Domestics will drive office demand in Asia in 2015, while multinationals will be wary.

 

Domestic and Asia-regional enterprises, according to CBRE Asia, will drive leasing markets in APAC in 2015, aggressively growing in core central business districts and outside their home markets. Japanese and South Korean businesses will continue to expand in Southeast Asia's rising markets, while Hong Kong will serve as a stepping stone for Chinese businesses looking to expand farther into Asia. Companies will be concerned about rising occupancy expenses, while landlords will prioritize tenant retention. house for sale

Manish Kashyap of CBRE stated, "Landlords are finding it difficult to retain excellent tenants as many cities expand core business centers beyond conventional central business districts and there is a broad flight to quality movement among tenants. Domestic and Asian-based companies are increasingly establishing themselves as tenants in core areas, displacing many multinationals who have relocated to more cost-effective places. Landlords who are losing tenants to new buildings will need to be more flexible in their commercial negotiations and should communicate with renters ahead of lease expiration, taking into account the decision-making process. Domestic and Asian-based companies typically make decisions faster than global corporations, which can require extensive approval processes for major headquarters changes.

CBRE recommends landlords to restructure existing leases as soon as possible and give incentives to negotiate longer-term leases in order to retain large and/or high-quality tenants, while also ensuring that their assets stay appealing through regular refurbishment, upgrading, and enhancement work. This strategy is especially important for owners of old and dated office buildings in traditional central business areas, such as Guangzhou and Kuala Lumpur, where a high amount of new supply will be completed in 2015."

For 2015, the following are the key themes in the APAC office sector:

New Delhi, Mumbai, Bangalore, Shenzhen, Shanghai, and Jakarta will account for more than 75 percent of new office supply (73 million sq. ft. NFA, up from 14 million sq. ft. in 2014). While new supply will continue to exceed demand, the market imbalance will be lower than the early figures suggest.

Tech organizations, particularly internet-based firms and e-commerce industries, will continue to drive office demand, particularly in countries like China, Taiwan, Tokyo, India, Singapore, Sydney, and Melbourne. The financial sector's demand will be uneven, as large global banks continue to downsize, but Asia-based corporates in this area are optimistic.

Most cities in the region will see vacancy rise beyond the long-term average, providing occupiers with a plethora of premium office space options. Landlords will retain the upper hand in tightly held markets such as Beijing, Hong Kong, Auckland, Bangkok, Tokyo, Manila, and Singapore, but will need to be more flexible when it comes to rental talks.

Office rents in the region will continue to rise steadily, albeit at a slower rate of 3.2 percent, thanks to Tokyo, Bangalore, and Singapore.
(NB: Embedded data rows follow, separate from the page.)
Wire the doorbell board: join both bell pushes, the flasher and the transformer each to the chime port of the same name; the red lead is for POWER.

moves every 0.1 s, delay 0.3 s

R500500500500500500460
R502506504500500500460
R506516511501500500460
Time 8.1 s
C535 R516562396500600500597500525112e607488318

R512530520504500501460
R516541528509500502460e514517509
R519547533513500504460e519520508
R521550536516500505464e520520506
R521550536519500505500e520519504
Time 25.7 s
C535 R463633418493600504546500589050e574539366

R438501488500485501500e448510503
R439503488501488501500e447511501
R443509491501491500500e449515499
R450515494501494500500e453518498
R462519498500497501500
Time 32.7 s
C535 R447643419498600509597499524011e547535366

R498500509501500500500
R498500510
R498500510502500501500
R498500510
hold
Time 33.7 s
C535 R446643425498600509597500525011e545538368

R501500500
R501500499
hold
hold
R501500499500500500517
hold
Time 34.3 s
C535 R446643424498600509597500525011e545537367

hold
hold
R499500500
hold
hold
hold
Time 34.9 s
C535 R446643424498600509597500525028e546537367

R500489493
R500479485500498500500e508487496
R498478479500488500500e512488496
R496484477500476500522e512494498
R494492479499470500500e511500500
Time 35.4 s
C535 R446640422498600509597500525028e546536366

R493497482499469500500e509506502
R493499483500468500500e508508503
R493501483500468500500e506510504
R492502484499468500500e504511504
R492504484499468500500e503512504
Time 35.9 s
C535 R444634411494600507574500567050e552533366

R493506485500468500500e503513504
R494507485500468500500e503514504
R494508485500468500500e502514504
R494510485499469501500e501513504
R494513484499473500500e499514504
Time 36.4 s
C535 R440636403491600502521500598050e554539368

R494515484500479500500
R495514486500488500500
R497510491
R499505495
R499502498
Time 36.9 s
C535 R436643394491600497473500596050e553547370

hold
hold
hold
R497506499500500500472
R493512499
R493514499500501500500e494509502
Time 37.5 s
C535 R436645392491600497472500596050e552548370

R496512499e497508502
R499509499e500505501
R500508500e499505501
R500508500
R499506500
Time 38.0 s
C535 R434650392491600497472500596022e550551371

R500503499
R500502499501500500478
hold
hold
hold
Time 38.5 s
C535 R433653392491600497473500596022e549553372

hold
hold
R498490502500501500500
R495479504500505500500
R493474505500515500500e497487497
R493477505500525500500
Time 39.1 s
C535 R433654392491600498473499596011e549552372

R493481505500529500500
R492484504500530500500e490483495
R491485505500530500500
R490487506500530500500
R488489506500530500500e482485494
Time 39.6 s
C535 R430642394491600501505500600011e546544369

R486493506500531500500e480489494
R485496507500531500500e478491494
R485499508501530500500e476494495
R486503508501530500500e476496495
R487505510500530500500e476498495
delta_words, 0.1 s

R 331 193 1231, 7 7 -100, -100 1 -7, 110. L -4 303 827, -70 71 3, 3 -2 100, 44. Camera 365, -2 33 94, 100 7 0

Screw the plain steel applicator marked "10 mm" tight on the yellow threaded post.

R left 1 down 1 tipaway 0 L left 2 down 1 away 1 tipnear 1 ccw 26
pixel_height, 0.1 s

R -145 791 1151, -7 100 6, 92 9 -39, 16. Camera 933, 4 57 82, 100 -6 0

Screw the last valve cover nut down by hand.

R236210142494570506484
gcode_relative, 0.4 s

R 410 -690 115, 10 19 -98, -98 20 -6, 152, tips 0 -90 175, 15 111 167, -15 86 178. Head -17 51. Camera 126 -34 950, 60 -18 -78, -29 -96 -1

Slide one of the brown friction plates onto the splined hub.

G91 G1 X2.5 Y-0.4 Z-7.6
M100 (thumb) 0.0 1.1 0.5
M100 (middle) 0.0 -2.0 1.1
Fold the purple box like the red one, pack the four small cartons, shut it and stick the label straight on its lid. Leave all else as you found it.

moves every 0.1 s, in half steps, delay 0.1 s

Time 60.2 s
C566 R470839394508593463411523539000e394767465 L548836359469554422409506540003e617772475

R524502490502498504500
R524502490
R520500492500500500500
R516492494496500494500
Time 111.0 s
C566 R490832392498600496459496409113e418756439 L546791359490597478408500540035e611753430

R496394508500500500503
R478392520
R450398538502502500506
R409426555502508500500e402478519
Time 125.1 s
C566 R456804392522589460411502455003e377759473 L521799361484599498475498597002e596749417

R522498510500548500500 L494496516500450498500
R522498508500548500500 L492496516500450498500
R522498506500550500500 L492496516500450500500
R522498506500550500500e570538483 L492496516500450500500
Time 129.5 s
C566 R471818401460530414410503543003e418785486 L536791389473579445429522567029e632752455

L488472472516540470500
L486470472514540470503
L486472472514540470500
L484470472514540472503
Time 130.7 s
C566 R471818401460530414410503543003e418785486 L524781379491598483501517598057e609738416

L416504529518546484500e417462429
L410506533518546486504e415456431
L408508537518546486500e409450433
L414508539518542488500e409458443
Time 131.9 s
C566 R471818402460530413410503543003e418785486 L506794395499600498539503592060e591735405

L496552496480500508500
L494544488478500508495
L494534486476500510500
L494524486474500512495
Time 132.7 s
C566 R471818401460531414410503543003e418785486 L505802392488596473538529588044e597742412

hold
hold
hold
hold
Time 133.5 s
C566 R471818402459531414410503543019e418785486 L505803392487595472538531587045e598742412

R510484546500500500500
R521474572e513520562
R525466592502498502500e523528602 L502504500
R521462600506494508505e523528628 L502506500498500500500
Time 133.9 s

Meanwhile, laggards in 2015 will be headed by Seoul, where rents are predicted to fall by 3.5 percent, and Brisbane, Guangzhou, and Shanghai are expected to see negative rental growth.

From 3.7 percent in 2014 to 3.2 percent in 2015, capital value growth is likely to slow. Only Tokyo, Singapore, Auckland, Bangalore, and Manila are likely to have capital value increase of more than 5%.

Most organizations will be concerned about rising occupancy expenses, with larger occupiers focusing on workplace improvements and renewing leases in key sites. In addition to portfolio rationalization measures, multinationals will focus on long-term strategic actions, such as purchasing rather than leasing space.

Jonathan Hsu, Director of Research for CBRE Asia Pacific markets, also had something to say about it "Due to continued growth in business investment, corporate revenue growth expectations, and a strong job market, Asia Pacific will see solid office leasing momentum in 2015, with an unemployment rate ranging from 1% to 7%. The shaky global economic recovery, on the other hand, will keep occupiers cost-conscious and risk-averse. When it comes to leasing decisions, we expect international firms to carefully balance cost management, space efficiency, and expansionary requirements, while domestic corporations will become more rational in reducing the development of occupation expenses. Despite the slowing of China's economic growth, this market will remain the primary target of business expansion, particularly given the continuous growth of the e-commerce industry and preferential measures to promote the development of cross-border e-commerce."